大多数现有的单目图像深度估算算法都需要大量的公制真实深度来进行监督学习。我们的研究表明，相对深度可以作为度量深度估算的信息线索，并且可以从大量立体视频中轻松获取。由于缺乏摄像机参数，从立体视频中获取度量深度有时并不可行。在本文中，我们建议使用现有的立体匹配算法，利用从立体电影视频中收集的相对深度来提高度量深度估计的性能。我们首先在 RDIS 数据集上预训练一个 ResNet 模型。然后，我们在具有度量地面实况深度的 RGB-D 数据集上对模型进行微调。在微调过程中，我们将深度估计视为一项分类任务。这种重新表述方案使我们能够以概率分布的形式获得深度预测的置信度。利用这种置信度，我们提出了一种信息增益损失，以利用接近地面实况的预测结果。我们在室内和室外基准 RGB-D 数据集上评估了我们的方法，并取得了最先进的性能。

本文章由计算机程序翻译，如有差异，请以英文原文为准。

查看原文

微信好友朋友圈 QQ好友复制链接

本刊更多论文

Monocular Depth Estimation with Augmented Ordinal Depth Relationships.

Most existing algorithms for depth estimation from single monocular images need large quantities of metric groundtruth depths for supervised learning. We show that relative depth can be an informative cue for metric depth estimation and can be easily obtained from vast stereo videos. Acquiring metric depths from stereo videos is sometimes impracticable due to the absence of camera parameters. In this paper, we propose to improve the performance of metric depth estimation with relative depths collected from stereo movie videos using existing stereo matching algorithm.We introduce a new "Relative Depth in Stereo" (RDIS) dataset densely labelled with relative depths. We first pretrain a ResNet model on our RDIS dataset. Then we finetune the model on RGB-D datasets with metric ground-truth depths. During our finetuning, we formulate depth estimation as a classification task. This re-formulation scheme enables us to obtain the confidence of a depth prediction in the form of probability distribution. With this confidence, we propose an information gain loss to make use of the predictions that are close to ground-truth.
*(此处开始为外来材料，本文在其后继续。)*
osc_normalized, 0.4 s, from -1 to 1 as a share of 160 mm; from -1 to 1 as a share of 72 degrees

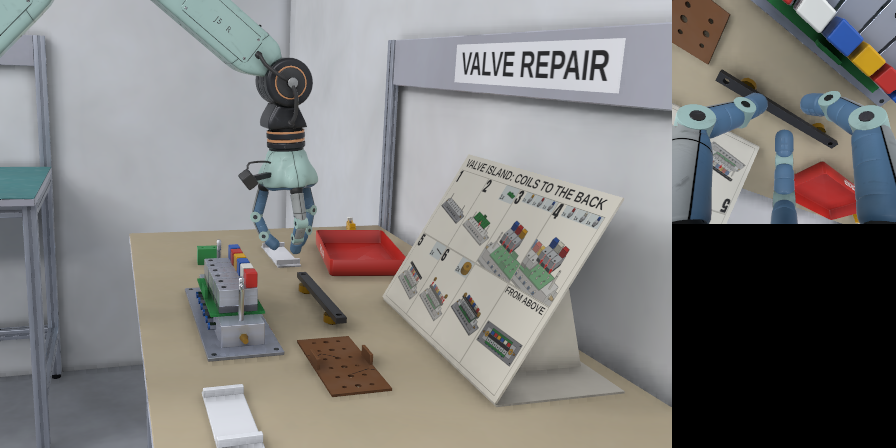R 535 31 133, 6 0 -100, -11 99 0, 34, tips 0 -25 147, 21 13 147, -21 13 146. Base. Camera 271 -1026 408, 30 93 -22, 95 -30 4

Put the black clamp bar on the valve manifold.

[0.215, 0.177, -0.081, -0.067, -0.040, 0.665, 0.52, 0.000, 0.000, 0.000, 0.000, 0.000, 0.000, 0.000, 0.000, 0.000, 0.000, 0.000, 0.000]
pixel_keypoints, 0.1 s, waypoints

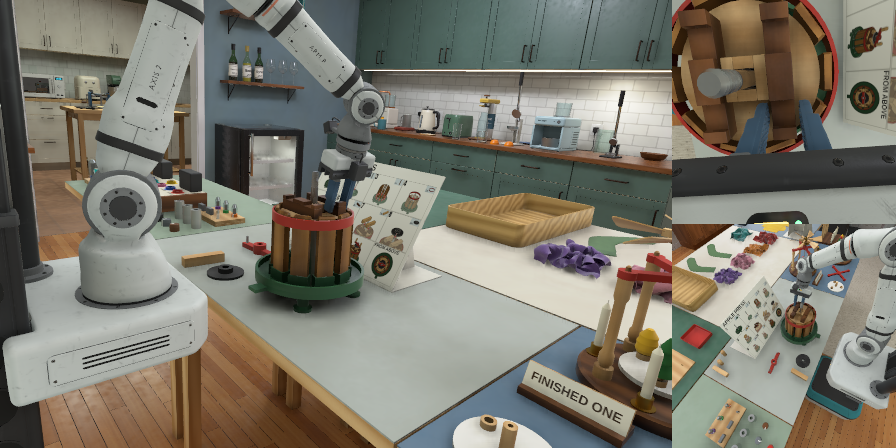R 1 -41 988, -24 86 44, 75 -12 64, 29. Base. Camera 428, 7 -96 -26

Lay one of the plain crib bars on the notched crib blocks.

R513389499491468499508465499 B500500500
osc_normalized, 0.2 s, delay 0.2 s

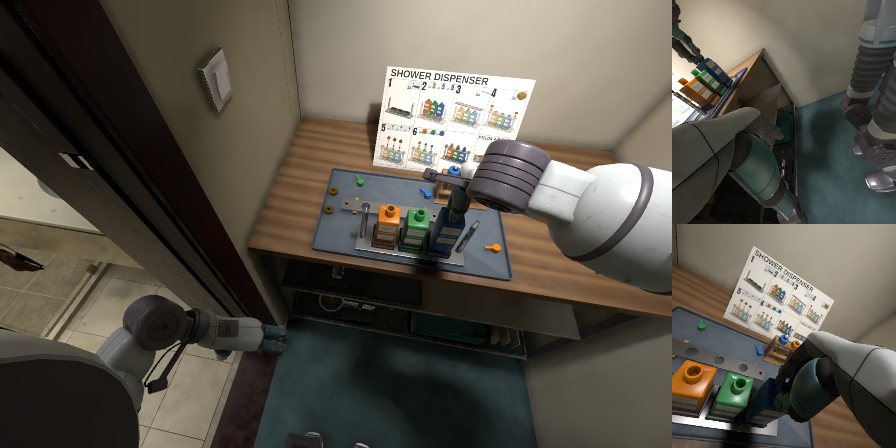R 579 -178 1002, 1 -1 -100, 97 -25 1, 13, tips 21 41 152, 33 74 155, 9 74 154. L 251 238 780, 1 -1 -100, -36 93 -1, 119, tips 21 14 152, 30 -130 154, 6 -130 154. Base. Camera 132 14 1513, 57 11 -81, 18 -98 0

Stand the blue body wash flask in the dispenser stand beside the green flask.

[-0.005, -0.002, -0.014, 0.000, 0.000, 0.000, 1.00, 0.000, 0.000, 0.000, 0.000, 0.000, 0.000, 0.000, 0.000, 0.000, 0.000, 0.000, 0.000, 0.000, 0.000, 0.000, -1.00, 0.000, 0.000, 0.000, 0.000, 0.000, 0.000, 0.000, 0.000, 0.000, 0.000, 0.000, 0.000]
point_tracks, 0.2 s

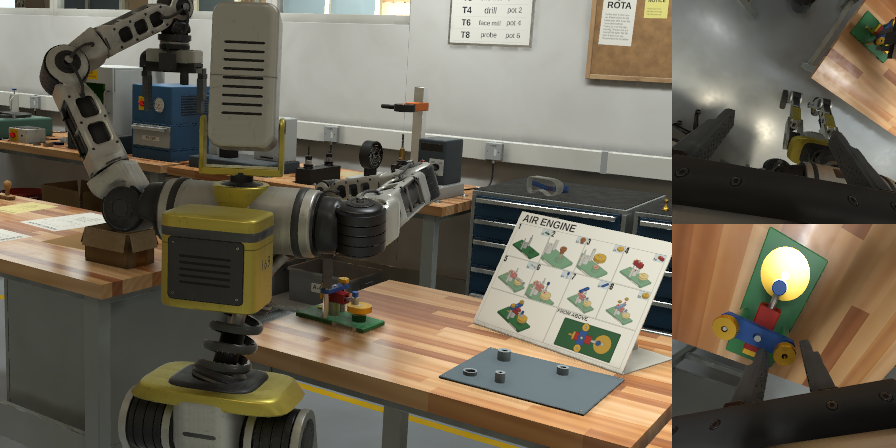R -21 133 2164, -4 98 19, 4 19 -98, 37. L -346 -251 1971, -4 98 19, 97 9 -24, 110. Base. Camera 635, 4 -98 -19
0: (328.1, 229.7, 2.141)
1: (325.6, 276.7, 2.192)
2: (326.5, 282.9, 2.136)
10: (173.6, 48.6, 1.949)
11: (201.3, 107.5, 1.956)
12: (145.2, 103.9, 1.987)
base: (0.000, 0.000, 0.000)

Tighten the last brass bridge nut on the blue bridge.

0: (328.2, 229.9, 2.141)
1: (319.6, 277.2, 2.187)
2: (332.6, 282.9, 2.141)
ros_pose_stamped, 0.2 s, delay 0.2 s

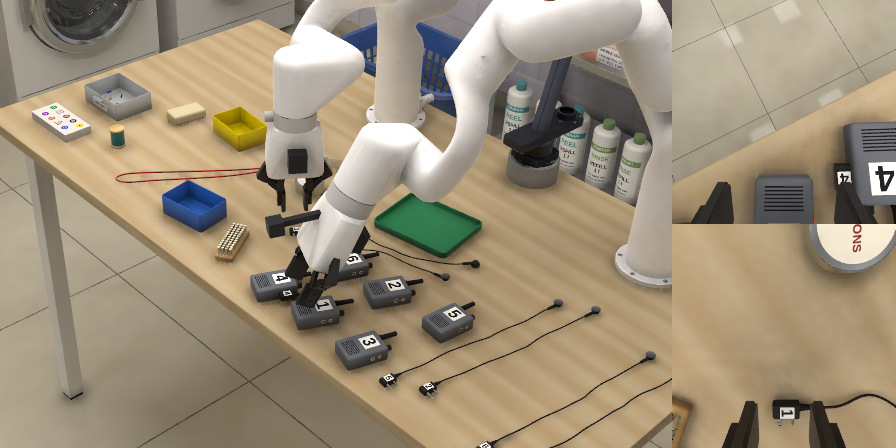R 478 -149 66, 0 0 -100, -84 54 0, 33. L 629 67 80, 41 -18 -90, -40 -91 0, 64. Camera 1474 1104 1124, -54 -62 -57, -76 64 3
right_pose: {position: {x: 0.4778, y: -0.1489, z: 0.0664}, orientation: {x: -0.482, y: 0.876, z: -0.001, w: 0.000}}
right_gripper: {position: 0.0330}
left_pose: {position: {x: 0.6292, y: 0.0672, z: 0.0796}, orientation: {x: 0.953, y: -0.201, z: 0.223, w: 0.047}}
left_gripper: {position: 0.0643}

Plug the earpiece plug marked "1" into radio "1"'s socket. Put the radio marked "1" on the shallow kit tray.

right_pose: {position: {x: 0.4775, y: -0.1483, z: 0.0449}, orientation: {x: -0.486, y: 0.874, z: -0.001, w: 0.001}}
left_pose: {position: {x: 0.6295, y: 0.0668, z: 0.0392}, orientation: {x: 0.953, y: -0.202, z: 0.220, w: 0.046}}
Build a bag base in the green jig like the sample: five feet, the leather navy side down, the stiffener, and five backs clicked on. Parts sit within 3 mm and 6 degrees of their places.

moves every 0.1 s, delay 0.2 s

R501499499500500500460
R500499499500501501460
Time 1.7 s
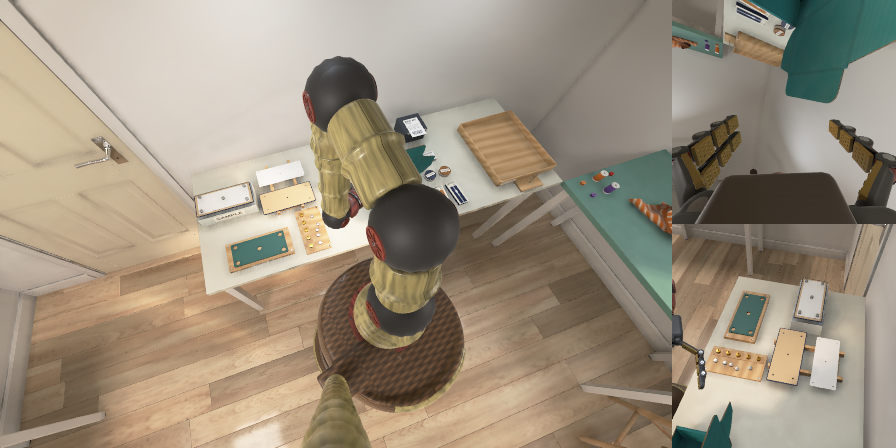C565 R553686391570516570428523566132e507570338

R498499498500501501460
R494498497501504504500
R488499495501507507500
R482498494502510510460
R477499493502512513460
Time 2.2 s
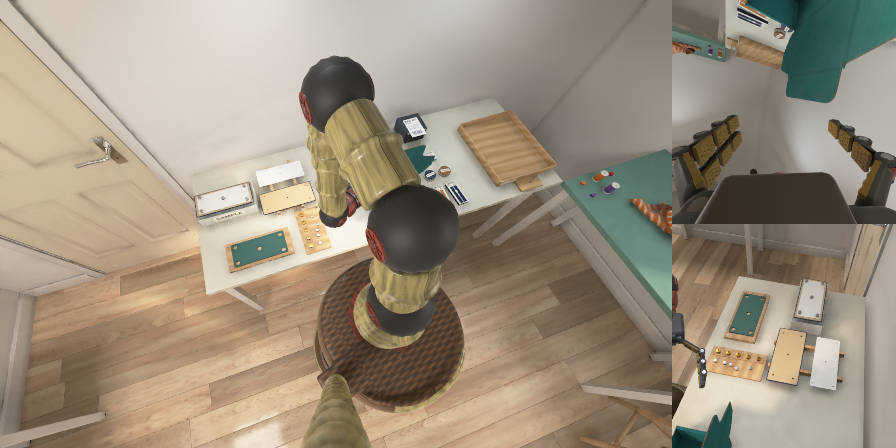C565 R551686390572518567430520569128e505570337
We evaluate our approach on both indoor and outdoor benchmark RGB-D datasets and achieve state-of-the-art performance.

求助全文

通过发布文献求助，成功后即可免费获取论文全文。去求助

来源期刊

IEEE Transactions on Image Processing 工程技术-工程：电子与电气

CiteScore

20.90

自引率

6.60%

发文量

774

审稿时长

7.6 months

期刊介绍： The IEEE Transactions on Image Processing delves into groundbreaking theories, algorithms, and structures concerning the generation, acquisition, manipulation, transmission, scrutiny, and presentation of images, video, and multidimensional signals across diverse applications. Topics span mathematical, statistical, and perceptual aspects, encompassing modeling, representation, formation, coding, filtering, enhancement, restoration, rendering, halftoning, search, and analysis of images, video, and multidimensional signals. Pertinent applications range from image and video communications to electronic imaging, biomedical imaging, image and video systems, and remote sensing.